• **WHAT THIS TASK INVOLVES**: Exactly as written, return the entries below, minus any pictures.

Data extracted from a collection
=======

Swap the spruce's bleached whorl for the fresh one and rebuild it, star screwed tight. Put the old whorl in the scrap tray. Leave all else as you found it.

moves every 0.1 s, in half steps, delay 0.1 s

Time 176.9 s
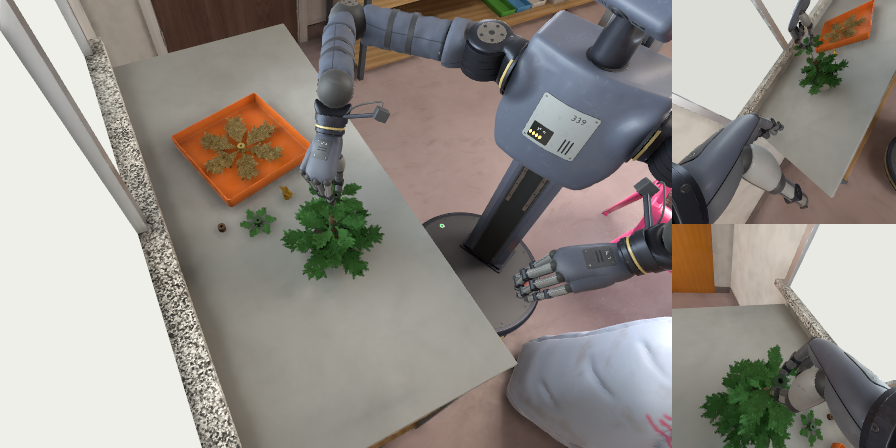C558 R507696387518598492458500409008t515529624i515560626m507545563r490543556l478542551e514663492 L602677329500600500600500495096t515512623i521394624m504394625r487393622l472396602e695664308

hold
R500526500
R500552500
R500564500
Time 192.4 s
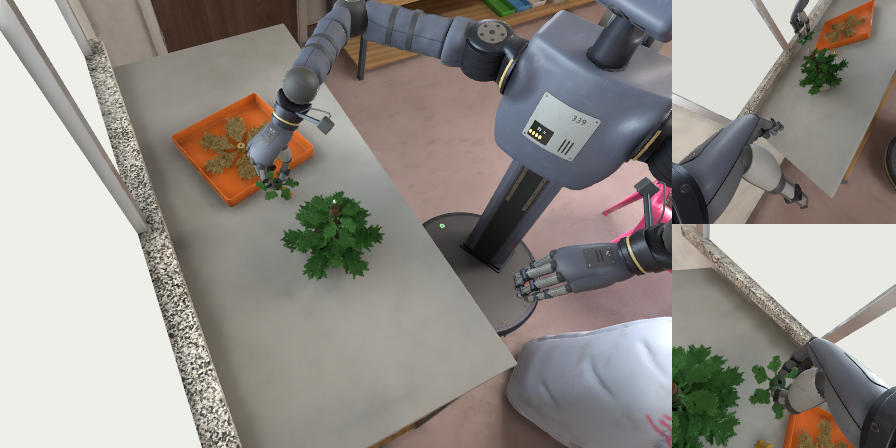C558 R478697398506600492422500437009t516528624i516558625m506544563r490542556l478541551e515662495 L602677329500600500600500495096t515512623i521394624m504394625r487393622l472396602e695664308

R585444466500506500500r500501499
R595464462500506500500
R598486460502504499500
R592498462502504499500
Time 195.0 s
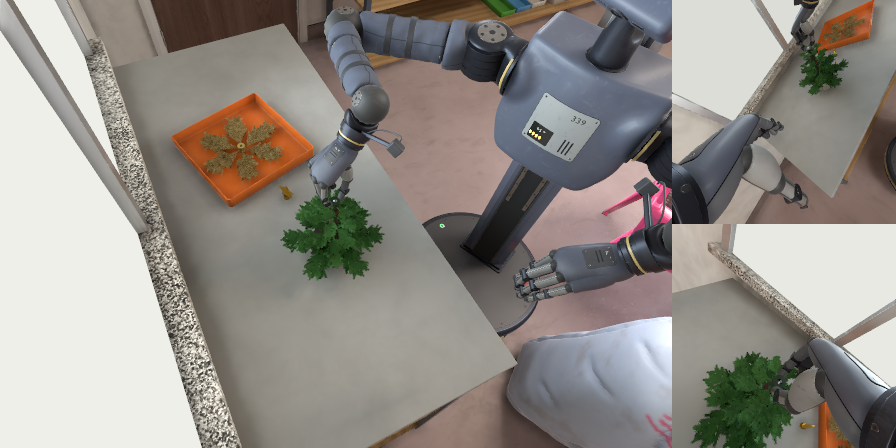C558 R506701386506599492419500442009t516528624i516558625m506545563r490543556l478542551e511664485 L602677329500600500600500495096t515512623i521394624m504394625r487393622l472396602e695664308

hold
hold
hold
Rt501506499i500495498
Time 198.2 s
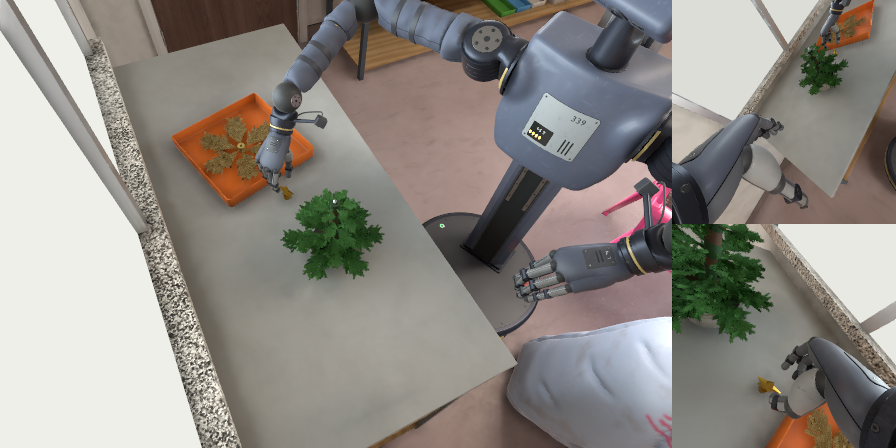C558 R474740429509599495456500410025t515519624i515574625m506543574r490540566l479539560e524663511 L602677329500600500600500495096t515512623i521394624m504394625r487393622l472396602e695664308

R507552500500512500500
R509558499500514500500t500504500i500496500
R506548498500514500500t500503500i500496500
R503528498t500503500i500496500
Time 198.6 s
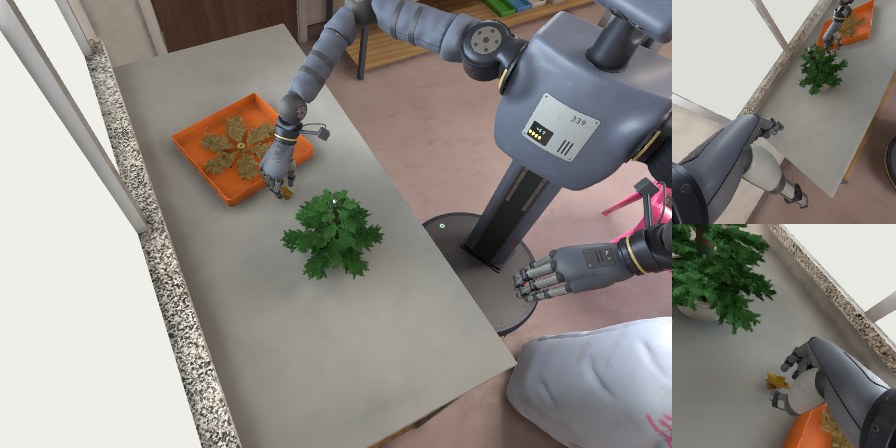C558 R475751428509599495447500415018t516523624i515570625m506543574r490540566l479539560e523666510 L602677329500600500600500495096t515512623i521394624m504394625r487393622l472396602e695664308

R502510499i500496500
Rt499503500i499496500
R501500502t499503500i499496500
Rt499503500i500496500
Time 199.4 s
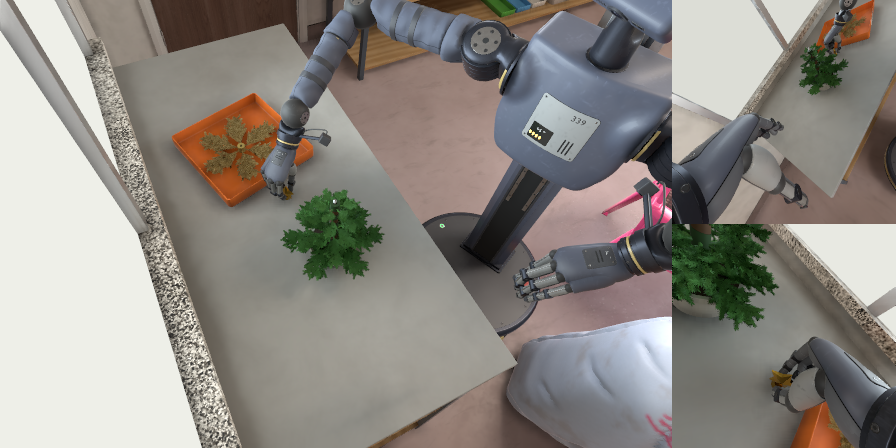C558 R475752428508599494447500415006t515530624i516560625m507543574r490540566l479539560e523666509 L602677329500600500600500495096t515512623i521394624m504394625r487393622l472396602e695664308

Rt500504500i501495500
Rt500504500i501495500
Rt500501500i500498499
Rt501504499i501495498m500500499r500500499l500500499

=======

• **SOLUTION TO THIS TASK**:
Swap the spruce's bleached whorl for the fresh one and rebuild it, star screwed tight. Put the old whorl in the scrap tray. Leave all else as you found it.

moves every 0.1 s, in half steps, delay 0.1 s

Time 176.9 s
C558 R507696387518598492458500409008t515529624i515560626m507545563r490543556l478542551e514663492 L602677329500600500600500495096t515512623i521394624m504394625r487393622l472396602e695664308

hold
R500526500
R500552500
R500564500
Time 192.4 s
C558 R478697398506600492422500437009t516528624i516558625m506544563r490542556l478541551e515662495 L602677329500600500600500495096t515512623i521394624m504394625r487393622l472396602e695664308

R585444466500506500500r500501499
R595464462500506500500
R598486460502504499500
R592498462502504499500
Time 195.0 s
C558 R506701386506599492419500442009t516528624i516558625m506545563r490543556l478542551e511664485 L602677329500600500600500495096t515512623i521394624m504394625r487393622l472396602e695664308

hold
hold
hold
Rt501506499i500495498
Time 198.2 s
C558 R474740429509599495456500410025t515519624i515574625m506543574r490540566l479539560e524663511 L602677329500600500600500495096t515512623i521394624m504394625r487393622l472396602e695664308

R507552500500512500500
R509558499500514500500t500504500i500496500
R506548498500514500500t500503500i500496500
R503528498t500503500i500496500
Time 198.6 s
C558 R475751428509599495447500415018t516523624i515570625m506543574r490540566l479539560e523666510 L602677329500600500600500495096t515512623i521394624m504394625r487393622l472396602e695664308

R502510499i500496500
Rt499503500i499496500
R501500502t499503500i499496500
Rt499503500i500496500
Time 199.4 s
C558 R475752428508599494447500415006t515530624i516560625m507543574r490540566l479539560e523666509 L602677329500600500600500495096t515512623i521394624m504394625r487393622l472396602e695664308

Rt500504500i501495500
Rt500504500i501495500
Rt500501500i500498499
Rt501504499i501495498m500500499r500500499l500500499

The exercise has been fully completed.